Extractables validation. The next step was to quantify the level of any compounds that might be extracted from the fluid contact materials, specifically after they have undergone gamma irradiation. Again, a gamma irradiation >40 kGy was used as a worst case. First, each component used in the disposable assembly was extracted individually, thereby allowing for the identification of the "dirty" components (i.e., those that were contributing most to the total extractables level). To quantify the amount of organic material that was extracted, total organic carbon (TOC) analyzers were used. The length of time that the materials were allowed to soak, along with other factors such as temperature and extracting solution, determined the amount of material that was extracted. Figure 3 shows the TOC results for multiple components extracted using three different model solutions.

Figure 3

Analytical techniques that can identify a specific "fingerprint" for each component extracted are available. This fingerprint then can be used to find the origin of the extractables from the entire assembly. Each of the extracted species can be identified using methods such as high-performance liquid chromatography, Fourier transform infrared spectroscopy, liquid chromatography–mass spectrometry, gas chromatography–mass spectrometry, or any combination of these methods. Although the process can be time consuming and difficult, it can greatly facilitate leachables identification in the final drug products.

After materials were chosen for the disposable module, the final disposable module was tested for extractables. Because disposables of different sizes contain different amounts of each material, multiple lots that cover the range of sizes available needed to be tested.

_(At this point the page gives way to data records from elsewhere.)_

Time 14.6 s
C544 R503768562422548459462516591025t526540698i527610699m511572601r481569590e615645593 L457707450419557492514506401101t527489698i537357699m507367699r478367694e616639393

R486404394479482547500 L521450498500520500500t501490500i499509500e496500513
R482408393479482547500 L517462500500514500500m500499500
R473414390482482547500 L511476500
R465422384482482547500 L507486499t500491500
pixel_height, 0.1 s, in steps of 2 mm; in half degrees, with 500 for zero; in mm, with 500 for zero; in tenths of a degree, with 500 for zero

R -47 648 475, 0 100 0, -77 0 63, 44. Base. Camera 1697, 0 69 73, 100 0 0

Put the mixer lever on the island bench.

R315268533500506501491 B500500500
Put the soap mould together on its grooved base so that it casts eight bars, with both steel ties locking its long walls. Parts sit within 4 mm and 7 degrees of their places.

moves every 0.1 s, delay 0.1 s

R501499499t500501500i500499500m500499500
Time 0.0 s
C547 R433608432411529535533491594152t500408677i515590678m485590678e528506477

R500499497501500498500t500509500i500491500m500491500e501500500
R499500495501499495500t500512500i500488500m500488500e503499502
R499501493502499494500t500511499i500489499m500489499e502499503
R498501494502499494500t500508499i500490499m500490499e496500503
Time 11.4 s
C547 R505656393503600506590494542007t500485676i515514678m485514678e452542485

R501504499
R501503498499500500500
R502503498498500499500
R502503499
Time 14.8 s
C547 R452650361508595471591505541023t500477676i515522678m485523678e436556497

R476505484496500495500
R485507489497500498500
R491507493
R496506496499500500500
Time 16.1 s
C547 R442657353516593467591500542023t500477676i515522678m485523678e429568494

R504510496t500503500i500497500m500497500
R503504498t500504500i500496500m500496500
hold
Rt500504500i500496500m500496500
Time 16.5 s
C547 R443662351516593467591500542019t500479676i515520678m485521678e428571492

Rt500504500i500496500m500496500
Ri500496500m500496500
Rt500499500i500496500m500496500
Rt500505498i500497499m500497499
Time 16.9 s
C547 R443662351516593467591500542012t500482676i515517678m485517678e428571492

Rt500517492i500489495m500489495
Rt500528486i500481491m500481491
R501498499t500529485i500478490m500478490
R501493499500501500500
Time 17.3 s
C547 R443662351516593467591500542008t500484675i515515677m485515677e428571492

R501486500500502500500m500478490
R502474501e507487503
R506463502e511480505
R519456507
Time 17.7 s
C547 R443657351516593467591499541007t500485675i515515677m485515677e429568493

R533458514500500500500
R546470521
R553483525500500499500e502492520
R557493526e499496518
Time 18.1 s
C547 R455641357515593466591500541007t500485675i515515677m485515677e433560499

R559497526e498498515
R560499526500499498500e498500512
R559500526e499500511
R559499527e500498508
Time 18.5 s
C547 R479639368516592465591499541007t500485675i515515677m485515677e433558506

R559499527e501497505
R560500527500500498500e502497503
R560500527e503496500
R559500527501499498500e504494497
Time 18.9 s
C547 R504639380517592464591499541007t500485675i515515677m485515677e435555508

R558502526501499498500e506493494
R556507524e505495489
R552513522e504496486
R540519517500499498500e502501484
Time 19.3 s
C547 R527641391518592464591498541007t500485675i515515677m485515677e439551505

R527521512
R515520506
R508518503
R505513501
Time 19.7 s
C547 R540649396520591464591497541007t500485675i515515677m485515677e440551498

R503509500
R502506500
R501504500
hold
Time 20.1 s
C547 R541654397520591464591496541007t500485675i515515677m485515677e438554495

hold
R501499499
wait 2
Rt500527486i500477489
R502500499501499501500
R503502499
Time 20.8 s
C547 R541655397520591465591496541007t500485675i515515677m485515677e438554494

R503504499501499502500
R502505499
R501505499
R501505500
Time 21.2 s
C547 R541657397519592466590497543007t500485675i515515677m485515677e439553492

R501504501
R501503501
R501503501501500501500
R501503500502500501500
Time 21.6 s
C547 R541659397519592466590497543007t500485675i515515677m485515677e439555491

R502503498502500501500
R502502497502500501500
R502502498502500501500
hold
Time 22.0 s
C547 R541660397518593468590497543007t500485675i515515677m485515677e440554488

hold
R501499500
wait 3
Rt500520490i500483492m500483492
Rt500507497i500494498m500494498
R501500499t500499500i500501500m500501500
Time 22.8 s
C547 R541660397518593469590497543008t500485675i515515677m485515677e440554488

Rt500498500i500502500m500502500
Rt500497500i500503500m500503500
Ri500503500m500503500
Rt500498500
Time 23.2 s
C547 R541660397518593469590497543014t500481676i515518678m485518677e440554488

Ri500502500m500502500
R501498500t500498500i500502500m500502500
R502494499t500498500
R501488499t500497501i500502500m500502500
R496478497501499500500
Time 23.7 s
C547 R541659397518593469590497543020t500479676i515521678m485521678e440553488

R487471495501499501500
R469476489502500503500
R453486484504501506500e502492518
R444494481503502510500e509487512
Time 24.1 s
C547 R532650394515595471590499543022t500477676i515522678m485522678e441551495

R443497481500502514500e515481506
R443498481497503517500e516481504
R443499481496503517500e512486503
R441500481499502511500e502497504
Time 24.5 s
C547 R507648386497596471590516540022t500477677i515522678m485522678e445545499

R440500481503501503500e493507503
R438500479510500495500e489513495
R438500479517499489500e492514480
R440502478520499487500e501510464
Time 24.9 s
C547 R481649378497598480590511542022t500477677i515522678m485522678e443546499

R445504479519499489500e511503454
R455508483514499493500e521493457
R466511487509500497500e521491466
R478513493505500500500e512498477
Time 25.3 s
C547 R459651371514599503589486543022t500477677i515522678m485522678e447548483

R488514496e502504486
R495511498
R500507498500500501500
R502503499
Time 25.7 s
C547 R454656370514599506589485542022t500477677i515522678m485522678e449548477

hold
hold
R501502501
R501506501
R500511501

The modules with the dirtiest material, which were identified during the individual component tests, were expected to have the highest levels of extractables. In addition, as previously mentioned, the length of time that the solution remained in the disposable was critical in determining the level of extractables. Figures 4a and 4b show the results of 5- and 60-min static soaks, respectively, and extraction results from pre- and postgamma-irradiation modules. These two figures show higher TOC levels resulting from longer extraction times and gamma irradiation. These results were expected because the degradation of polymeric material, even if only slight, and the longer extraction time allowed more material to migrate into the test fluid. The higher TOC levels for disposable module #500 result from the greater presence of a dirty component, Tubing C in Figure 3.

Figure 4

One aspect of the extractables profile that is most important to a pharmaceutical manufacturer is the amount of contaminate being leached into the final product. To minimize contaminant leachage, the disposable modules must be tested in a dynamic situation in addition to being tested in the static conditions described previously. The disposable modules were installed and run using a model fluid, 18-MΩ water in this case. The filling system was turned on, and dispenses were collected periodically. Because of minimum sample-volume limitations on the analytical instruments, and depending on the dispense volume, multiple dispenses were collected in the same container, resulting in an average TOC count for all of the samples collected. Figure 5 shows the results for different lengths of time that the liquid was allowed to sit before dispensing was started. As would be expected from the static soak testing, the longer the fluid stayed in the module, the higher the starting extractable levels. After one hour of running, the dispense system was shut down for various lengths of time and then restarted. Again, the longer the shut-down period, the higher the starting extractable levels. The former levels, however, were not nearly as high as the initial starting values.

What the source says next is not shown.